Services for Females
+ Expand All
Meet with a reproductive specialist to talk about your individual infertility risks, learn about fertility preservation options, learn about safe methods to prevent pregnancy, and make a decision on whether to undergo fertility preservation and/or birth control procedures.
This is an option for girls and young women who have started puberty. Over about two weeks, a patient goes through ovarian stimulation, which ends in a minimally invasive surgery to remove oocytes (egg cells). These unfertilized eggs may be frozen (oocyte banking) or fertilized and frozen (embryo banking) for the future. Cancer treatment can begin the day after the oocytes are retrieved.
For families with hereditary cancer gene mutations, pre-implantation genetic testing for single gene defects can be performed on an embryo before it is transferred to the woman. This greatly reduces the risk of transmission to the baby. PGT can only be performed on embryos.
For patients who will receive radiation of the abdomen or pelvis, it may be possible to move the ovaries surgically out of the field of radiation (ovarian transposition). Some other procedures may help patients with early stage gynecologic cancer save their reproductive organs during cancer surgery.
For patients with breast cancer and sometimes other types of cancer, a class of medications called GnRH agonists can be given during chemotherapy to suppress ovarian function. In breast cancer survivors, this can increase the possibility of giving birth after cancer treatment.
One ovary or part of one ovary is removed through a minor surgical procedure called laparoscopy and the outer surface (cortex) is frozen in strips for later use. This may be the best option for females who must start their treatments immediately, or for those who have not yet reached puberty.

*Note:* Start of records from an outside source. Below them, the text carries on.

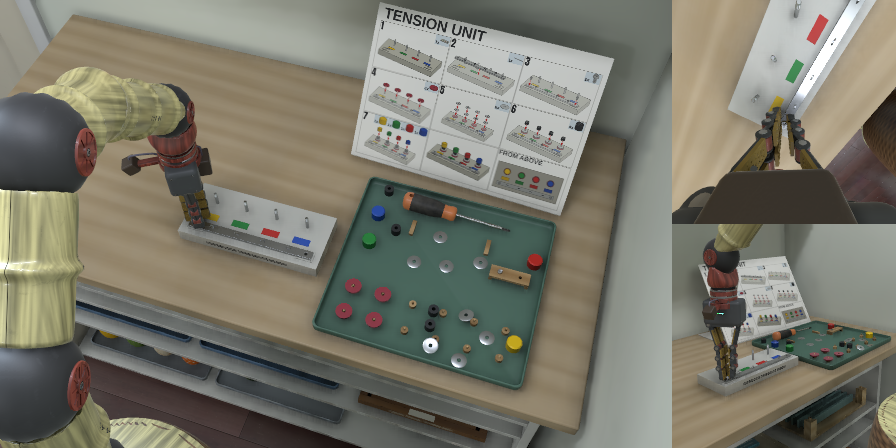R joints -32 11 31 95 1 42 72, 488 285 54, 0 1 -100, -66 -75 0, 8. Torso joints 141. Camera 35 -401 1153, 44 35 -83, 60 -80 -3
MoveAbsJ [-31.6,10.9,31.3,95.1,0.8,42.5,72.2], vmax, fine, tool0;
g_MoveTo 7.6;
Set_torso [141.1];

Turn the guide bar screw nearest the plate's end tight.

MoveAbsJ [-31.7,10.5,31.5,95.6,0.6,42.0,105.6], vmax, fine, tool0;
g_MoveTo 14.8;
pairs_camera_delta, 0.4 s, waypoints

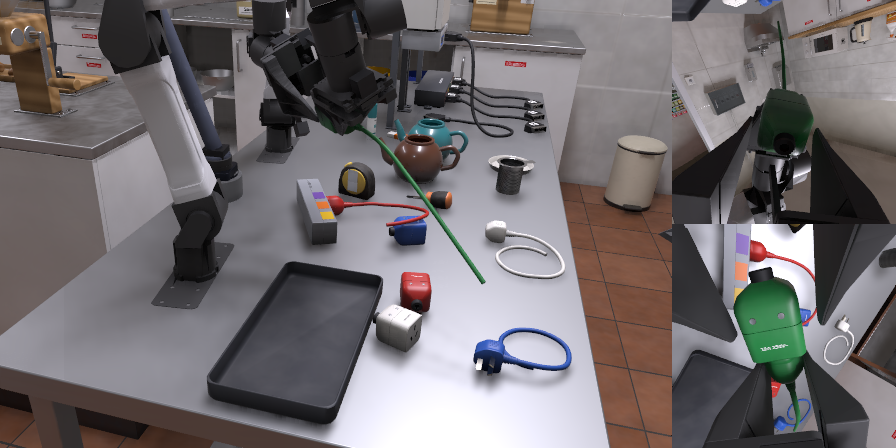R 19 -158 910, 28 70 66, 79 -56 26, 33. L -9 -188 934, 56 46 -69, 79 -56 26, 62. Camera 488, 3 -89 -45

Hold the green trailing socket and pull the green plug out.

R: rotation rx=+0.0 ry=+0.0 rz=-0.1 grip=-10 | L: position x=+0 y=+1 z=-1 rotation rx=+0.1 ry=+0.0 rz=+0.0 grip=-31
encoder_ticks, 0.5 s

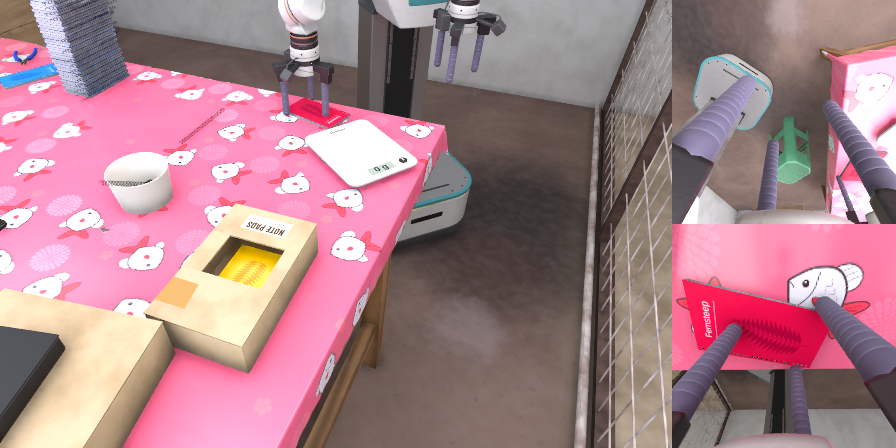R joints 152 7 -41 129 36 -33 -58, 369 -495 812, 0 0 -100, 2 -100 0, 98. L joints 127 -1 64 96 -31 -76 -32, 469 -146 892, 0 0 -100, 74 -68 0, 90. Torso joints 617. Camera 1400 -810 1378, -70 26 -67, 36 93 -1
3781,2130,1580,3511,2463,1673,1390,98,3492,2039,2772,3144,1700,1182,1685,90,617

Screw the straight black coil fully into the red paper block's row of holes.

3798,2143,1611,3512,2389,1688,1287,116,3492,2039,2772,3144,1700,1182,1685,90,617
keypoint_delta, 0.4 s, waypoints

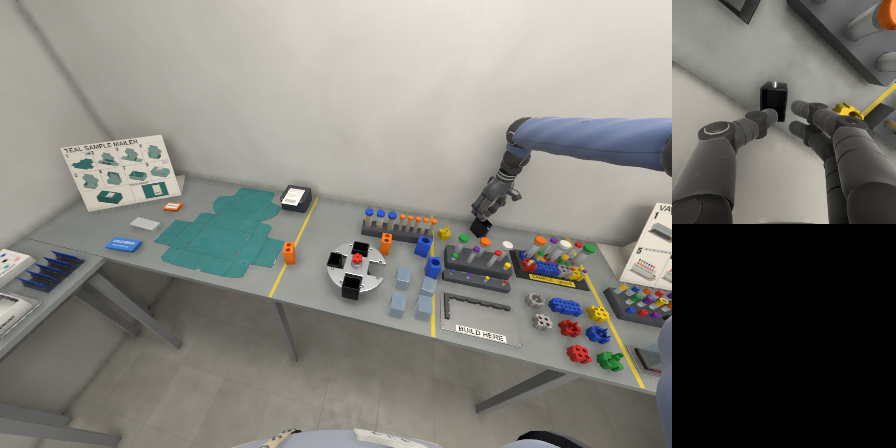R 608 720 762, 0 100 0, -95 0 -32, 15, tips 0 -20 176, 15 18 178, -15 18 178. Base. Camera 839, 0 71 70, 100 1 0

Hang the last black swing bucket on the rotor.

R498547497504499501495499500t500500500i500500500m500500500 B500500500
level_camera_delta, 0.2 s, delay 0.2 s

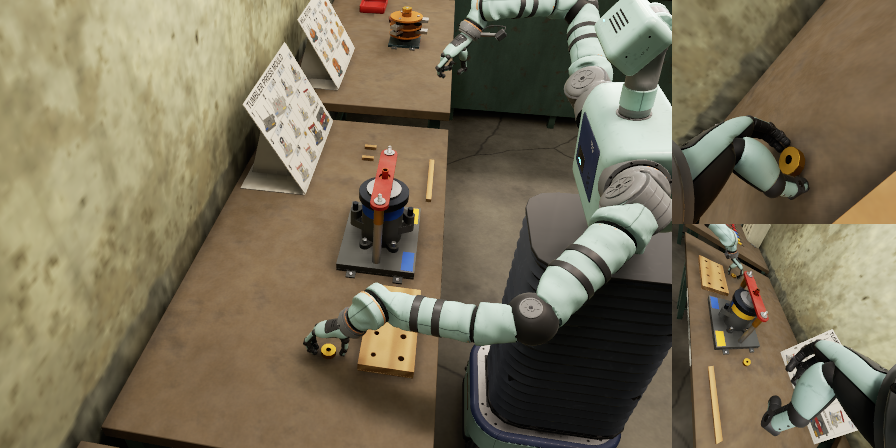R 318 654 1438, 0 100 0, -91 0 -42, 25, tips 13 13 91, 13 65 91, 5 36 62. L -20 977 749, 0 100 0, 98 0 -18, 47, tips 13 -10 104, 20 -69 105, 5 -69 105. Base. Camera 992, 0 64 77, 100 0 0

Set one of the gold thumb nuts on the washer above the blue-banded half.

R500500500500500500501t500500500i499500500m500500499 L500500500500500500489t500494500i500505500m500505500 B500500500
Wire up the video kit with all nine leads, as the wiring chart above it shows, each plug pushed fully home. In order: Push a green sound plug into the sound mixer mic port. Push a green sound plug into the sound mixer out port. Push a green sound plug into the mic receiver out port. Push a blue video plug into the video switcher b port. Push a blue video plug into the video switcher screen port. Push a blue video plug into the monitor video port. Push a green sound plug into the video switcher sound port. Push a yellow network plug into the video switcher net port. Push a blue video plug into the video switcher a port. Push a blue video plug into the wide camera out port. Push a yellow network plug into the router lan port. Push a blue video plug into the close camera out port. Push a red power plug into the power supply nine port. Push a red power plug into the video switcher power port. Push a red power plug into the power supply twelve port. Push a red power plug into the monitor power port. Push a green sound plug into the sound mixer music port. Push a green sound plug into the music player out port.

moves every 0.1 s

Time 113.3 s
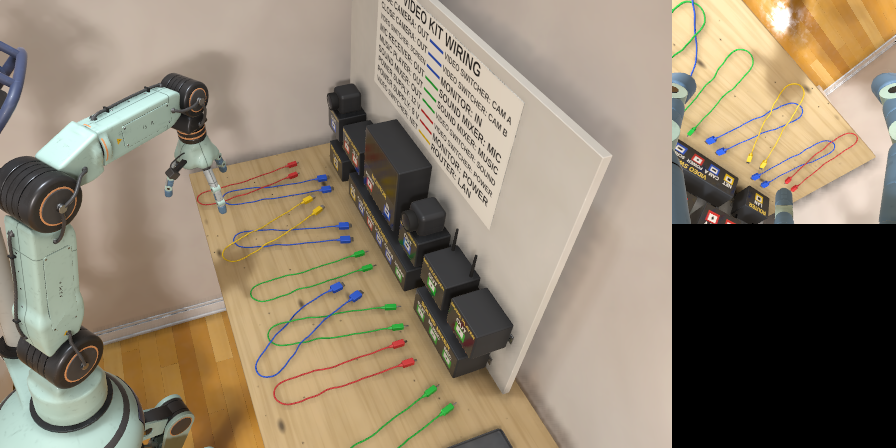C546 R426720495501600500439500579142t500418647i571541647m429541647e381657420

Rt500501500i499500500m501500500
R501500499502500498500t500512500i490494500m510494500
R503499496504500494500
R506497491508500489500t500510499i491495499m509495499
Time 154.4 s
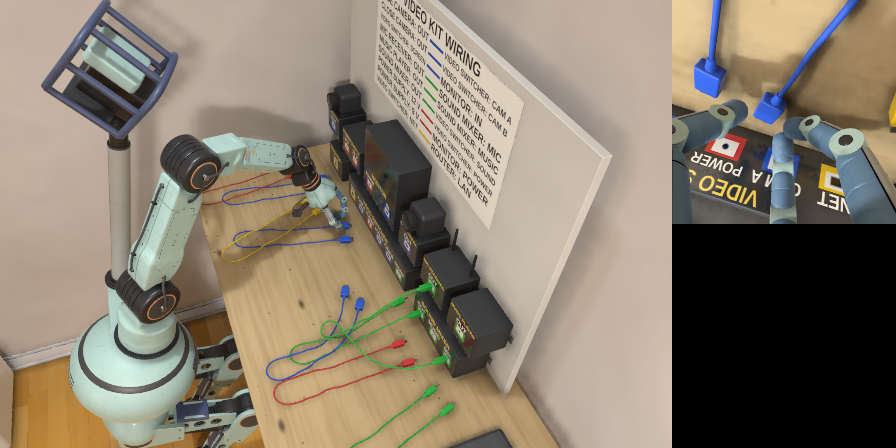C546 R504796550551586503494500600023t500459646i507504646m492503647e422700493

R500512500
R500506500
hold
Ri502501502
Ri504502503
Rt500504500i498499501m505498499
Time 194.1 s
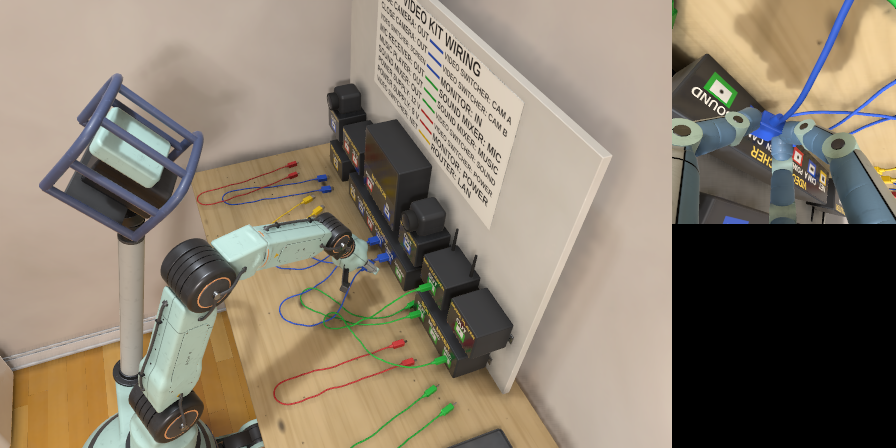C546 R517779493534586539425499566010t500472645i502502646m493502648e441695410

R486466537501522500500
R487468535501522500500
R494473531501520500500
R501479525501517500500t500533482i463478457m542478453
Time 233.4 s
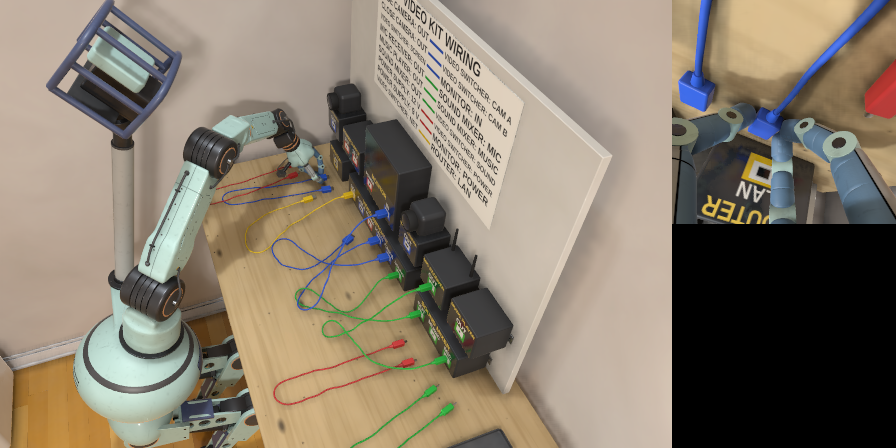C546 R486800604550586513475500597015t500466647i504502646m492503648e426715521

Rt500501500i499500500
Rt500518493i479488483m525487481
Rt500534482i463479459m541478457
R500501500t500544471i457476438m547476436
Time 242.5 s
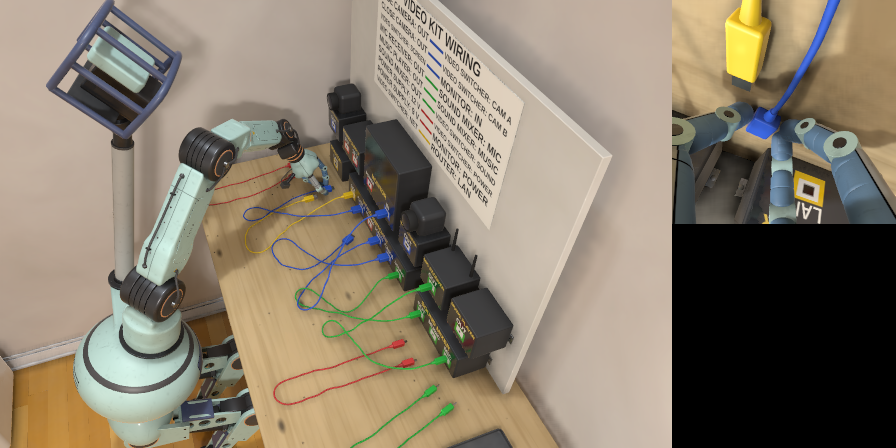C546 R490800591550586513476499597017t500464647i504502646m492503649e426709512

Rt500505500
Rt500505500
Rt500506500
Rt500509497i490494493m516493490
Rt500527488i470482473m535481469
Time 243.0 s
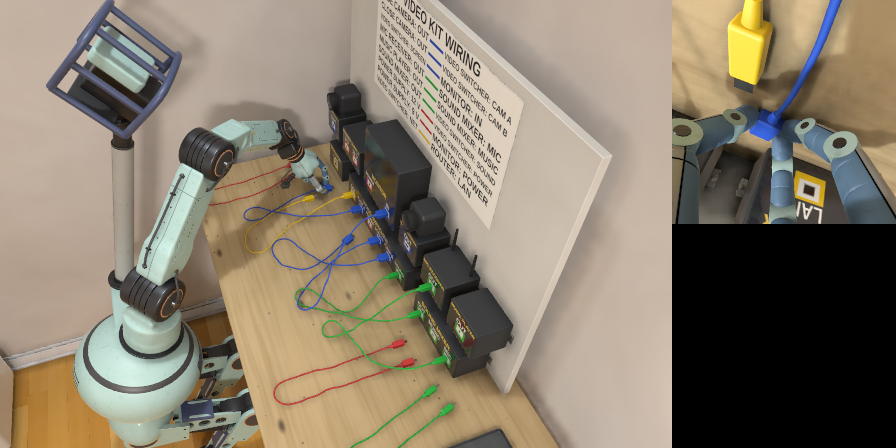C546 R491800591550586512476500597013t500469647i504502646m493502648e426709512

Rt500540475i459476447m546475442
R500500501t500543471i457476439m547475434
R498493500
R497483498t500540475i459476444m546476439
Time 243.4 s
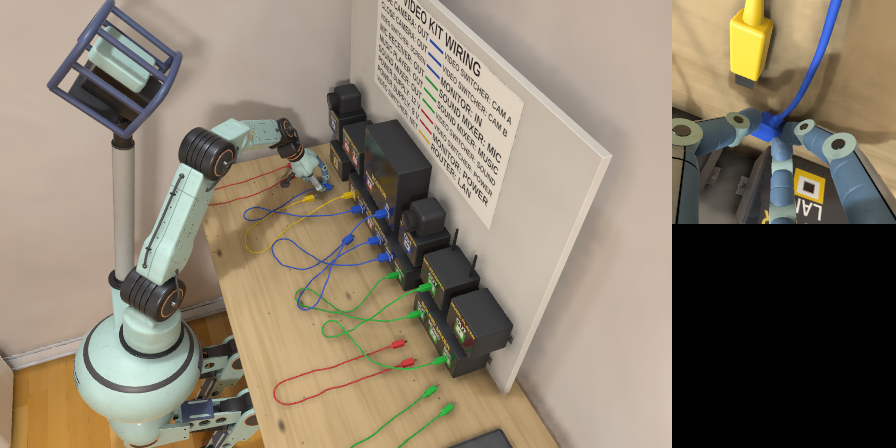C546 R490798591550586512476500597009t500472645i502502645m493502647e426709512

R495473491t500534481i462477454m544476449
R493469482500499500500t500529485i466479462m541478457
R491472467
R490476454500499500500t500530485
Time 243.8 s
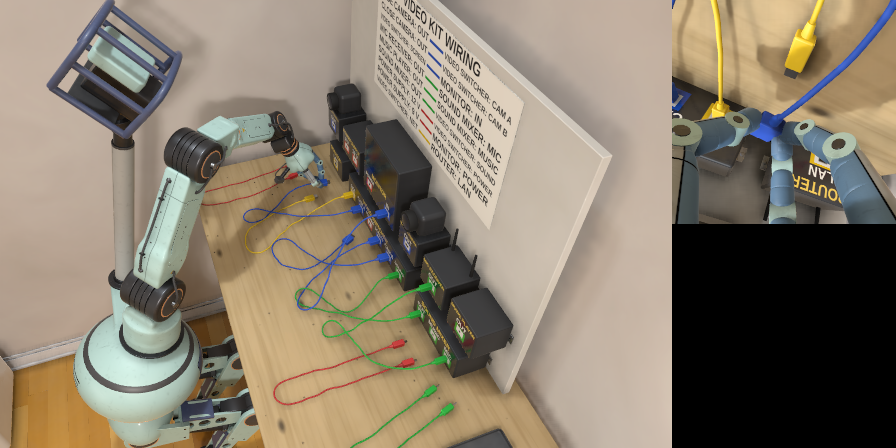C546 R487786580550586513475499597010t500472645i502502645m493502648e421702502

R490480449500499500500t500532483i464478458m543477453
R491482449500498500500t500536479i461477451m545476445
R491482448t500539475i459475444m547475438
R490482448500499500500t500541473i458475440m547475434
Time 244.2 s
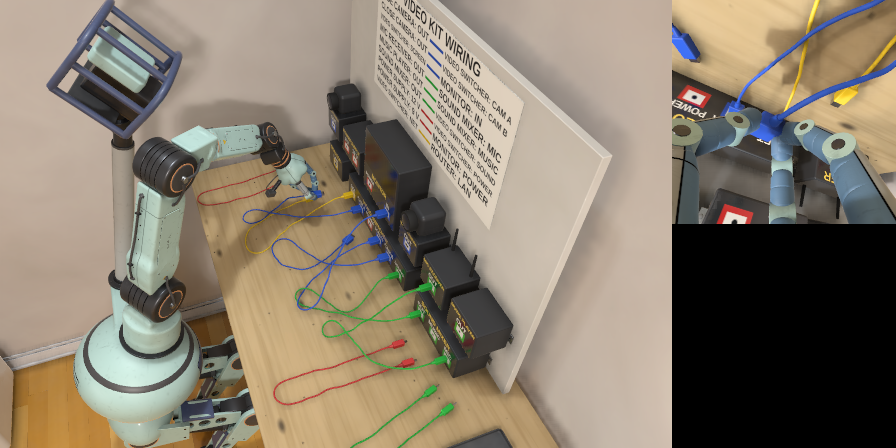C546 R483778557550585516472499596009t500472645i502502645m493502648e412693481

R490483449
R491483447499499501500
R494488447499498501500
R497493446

To prevent damage during radiation therapy, a protective cover is placed over the body to shield parts of the reproductive system such as the ovaries and uterus.
Services for Males
+ Expand All
Meet with a reproductive specialist to talk about your individual infertility risks, learn about fertility preservation options, and make a decision on whether to undergo fertility preservation procedures.
Sperm is generally collected via masturbation but may be collected through surgery. The sperm is stored and may be used for intrauterine inseminations or in vitro fertilization in the future.
In this experimental procedure, testicular tissue is removed through minor surgery and frozen for later use. Although this option is experimental, it may be the best option for males after puberty.
Reproductive Health after Cancer Treatment
After completing cancer treatment, young cancer survivors may have questions about their reproductive health, such as:
- Is it safe to become pregnant after cancer?
- What type of birth control is best for my situation?
- Will my kids be healthy?
- What do I do about hot flashes?
- What do I do if I have premature ovarian insufficiency or testicular failure?
- How can I improve my sexual health?
Because reproductive risks vary by person, we recommend periodic follow-up with reproductive specialists to discuss these questions and to manage your reproductive health.
Insurance coverage for fertility preservation before fertility-threatening treatments is improving throughout the U.S., including recent legislation in California. Our team has expertise to help you understand your insurance coverage for reproductive health care.
Alliance for Fertility Preservation is a non-profit organization that provides information and resources focused on fertility preservation in cancer survivors.
Save My Fertility is an online fertility preservation toolkit for adults, parents of children with cancer, and providers.